The Sound of 1776: What the Language in Our Founding Documents Reveals
The following is a guest blog post written by Dr. Anne Curzan.
As we celebrate the 250th anniversary of the Declaration of Independence, we may take for granted the name itself. Perhaps in your head you can see the ornate bold lettering “Declaration of Independence” at the top of this founding document. Ah, but look again.
To begin, the noun “independence” was not uncontested. It lived alongside the variant “independency” — much like “changeability” and “changeableness” in the 20th century. Usage of “independency” and “independence” were neck-in-neck in 18th-century American English. For example, on July 3, 1776, John Adams wrote a letter to his wife Abigail in which he used both nouns:
“Had a Declaration of Independency been made seven Months ago, it would have been attended with many great and glorious Effects…”
“Time has been given for the whole People, maturely to consider the great Question of Independence and to ripen their judgments, dissipate their Fears, and allure their Hopes, by discussing it in News Papers and Pamphletts…”
And the two variants likely meant the same thing. Just over two decades earlier, Samuel Johnson, in his famous A Dictionary of the English Language (1755), included both forms under the same headword and defined them as “Freedom; exemption from reliance or control.”
How then did the Founding Fathers decide to call their famous document the “Declaration of Independence”? They didn’t, at least as far as the document goes. The word “Declaration” appears at the top of the historic artifact: “The unanimous Declaration of the thirteen united States of America.” The noun “independence” appears nowhere in the Declaration. Nor does the noun “independency.” The adjective “independent” appears four times.
The very first printing of the Declaration on July 6, 1776, in The Pennsylvania Evening Post, simply repeats the title on the original. But in subsequent days, newspapers began to call the document the “Declaration of Independence,” as captured in this example from Pennsylvania Packet on July 8: “THIS DAY, at Twelve o’clock, the DECLARATION OF INDEPENDENCE, will be PROCLAIMED at the STATE-HOUSE.” And after 1776, “independence” became the coin of the realm, as captured in this graph of American English, 1700–1800, from the Google Books Ngram Viewer:

As a linguist, I am struck by other details in the original document. Are you wondering about all those “random” capital letters (which you see in Adams’s letters and the Constitution, too)? They are not as random as they might appear. In the 18th century, capitalization conventions were still settling down, and while everyone agreed that the first letter of a sentence should be capitalized, not everyone was on the same page about whether to capitalize important nouns. Some of the founding fathers, judging from their writing, were pro noun-capitalization.
In the opening lines, there is a lone “hath” (in “all experience hath shewn”), after which the list of grievances against the King of Great Britain employees “has” all the way through. In 1776, “hath” would have been archaic — although not for that long. Historical linguistic studies indicate that “has” passed “hath” in frequency in writing less than 100 years earlier. “Hath” likely endowed the document with a sense of legalistic formality, an elevated tone appropriate for a declaration of this kind. (The variation may also reflect multiple hands at work in the drafting and revising of the document.)

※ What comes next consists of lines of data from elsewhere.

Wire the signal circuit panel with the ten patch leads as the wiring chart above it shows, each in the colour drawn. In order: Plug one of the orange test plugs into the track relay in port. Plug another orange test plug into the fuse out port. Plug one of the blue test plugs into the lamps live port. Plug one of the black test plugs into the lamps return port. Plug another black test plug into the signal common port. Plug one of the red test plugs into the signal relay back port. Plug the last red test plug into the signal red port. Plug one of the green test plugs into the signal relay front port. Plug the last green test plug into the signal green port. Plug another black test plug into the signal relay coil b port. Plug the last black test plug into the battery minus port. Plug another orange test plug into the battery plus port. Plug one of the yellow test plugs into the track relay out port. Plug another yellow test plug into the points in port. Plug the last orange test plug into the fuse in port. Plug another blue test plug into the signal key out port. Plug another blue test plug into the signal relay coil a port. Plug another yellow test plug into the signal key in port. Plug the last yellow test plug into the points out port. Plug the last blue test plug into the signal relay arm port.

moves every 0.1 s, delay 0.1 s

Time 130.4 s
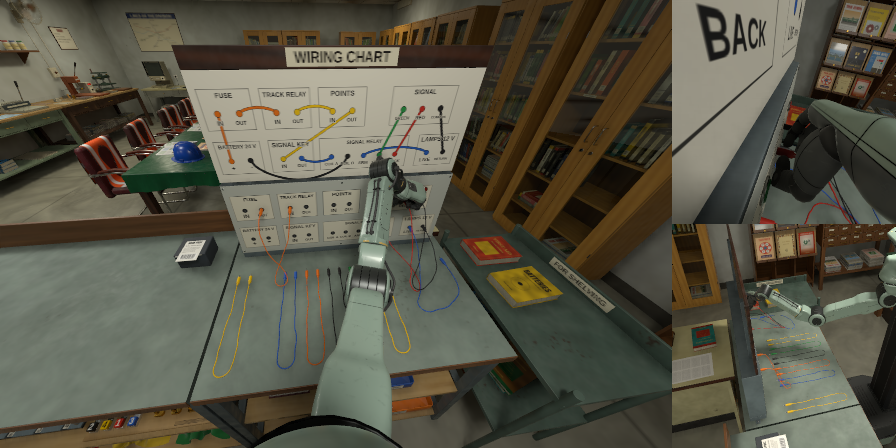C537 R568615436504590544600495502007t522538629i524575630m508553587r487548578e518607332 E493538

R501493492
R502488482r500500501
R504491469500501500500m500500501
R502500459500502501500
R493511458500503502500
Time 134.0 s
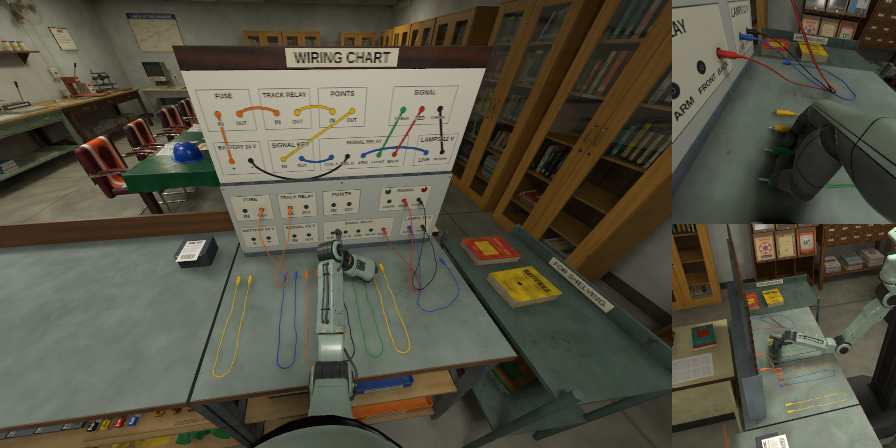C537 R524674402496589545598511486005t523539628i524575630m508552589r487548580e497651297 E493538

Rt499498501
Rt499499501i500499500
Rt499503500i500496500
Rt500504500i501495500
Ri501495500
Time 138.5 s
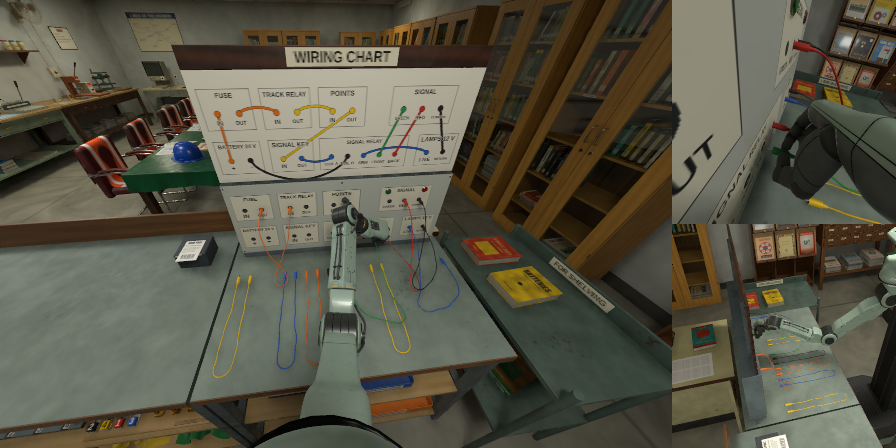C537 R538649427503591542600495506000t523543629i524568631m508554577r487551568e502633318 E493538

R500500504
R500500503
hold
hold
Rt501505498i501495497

If you’re curious about “shewn” rather than “shown,” they were both available in American English at the time. The now archaic “shewn” doesn’t drop in usage until the second half of the 19th century.
The Declaration of Independence also contains spellings that now look British, such as this –our spelling: “He has endeavoured to prevent the population of these States.” Many of the spellings that now characterize American English — such as “theater” (vs. “theatre”), “realize” (vs. “realise”), “defense” (vs. “defence”), and “honor” (vs. “honour”) — were propagated by Noah Webster, who saw spelling reform as part of a patriotic project to establish an independent American version of the English Language. And when he published An American Dictionary of the English Language in 1828, it included both “dependence” and “dependency,” but there was no “independency” alongside “independence.”
Here in 2026, we can take for granted comprehensive English dictionaries, but these were still relatively new in 1776. Dictionaries, along with an explosion of English grammar books in the 18th century, were part of the bigger project of codifying the language, of trying to establish a uniform, “correct” way of using English — and trying to stop the language from changing. But a living language will always change. Even though the founding documents are still intelligible to us today, they carry clues to features of an earlier American English, spoken and written in 1776.
Anne Curzan is a Professor of English and Linguistics at the University of Michigan and a member of Planet Word’s Advisory Board. Her research primarily covers the history of English, language and gender, lexicography, and pedagogy.